Perkembangan teknologi sebagai hasil perkembangan ilmu pengetahuan kini memudahkan kegiatan manusia dalam bidang informasi. Perkembangan teknologi pada akhirnya membuat pergeseran dan perubahan kebiasaan manusia bekerja. Seiring dengan perkembangan teknologi digital, setiap orang dapat melakukan pekerjaan dalam jaringan dengan hanya menggunakan gawai di tempat yang kondusif tanpa perlu keluar rumah. Tren bekerja di rumah atau tempat lainnya sering disebut dengan Work from Anywhere (WFA). Sejak adanya Pandemi Covid-19, tren WFA masih sangat diminati oleh banyak orang karena memberikan kebebasan bagi pekerja untuk bekerja di mana saja tanpa terikat dengan tempat. Pemberi kerja (perusahaan) pun cenderung berorientasi pada hasil pekerjaan sehingga tidak berfokus pada tempat karyawan harus bekerja. Terlebih lagi, cara ini dianggap lebih efiesien dalam hal penghematan beberapa aspek biaya bagi perusahaan.
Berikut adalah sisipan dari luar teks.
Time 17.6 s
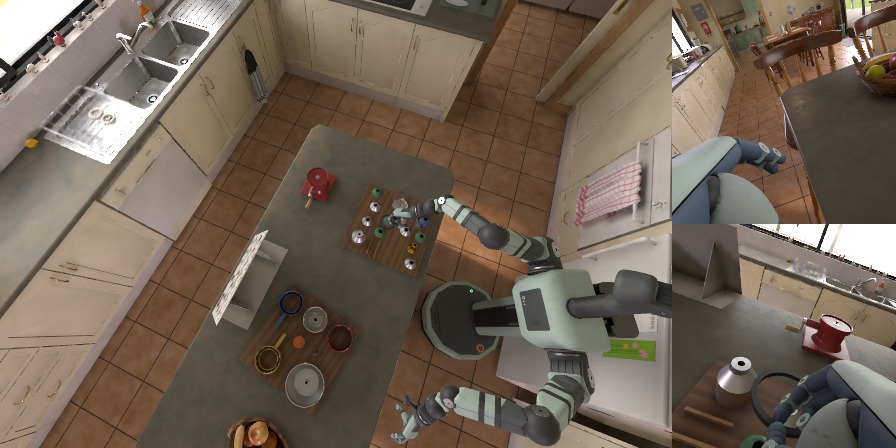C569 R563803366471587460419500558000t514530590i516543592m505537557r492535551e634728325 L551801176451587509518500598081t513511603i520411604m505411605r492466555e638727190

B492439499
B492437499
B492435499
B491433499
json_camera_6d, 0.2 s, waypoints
Fenomena WFA ini memberikan peluang bagi pengembara digital (Digital Nomad). Seperti kata Rachael A. Woldoff dan Robert C. Litchfield (2021) di dalam bukunya berjudul: Digital Nomads: In Search of Freedom, Community, and Meaningful Work in the New Economy, Digital Nomad adalah pekerja berpengetahuan yang secara aktif mencari gaya hidup yang bebas, menggunakan teknologi untuk melakukan pekerjaan mereka dengan metode WFA, melakukan perjalanan jauh, bahkan berpindah-pindah sesering mereka inginkan.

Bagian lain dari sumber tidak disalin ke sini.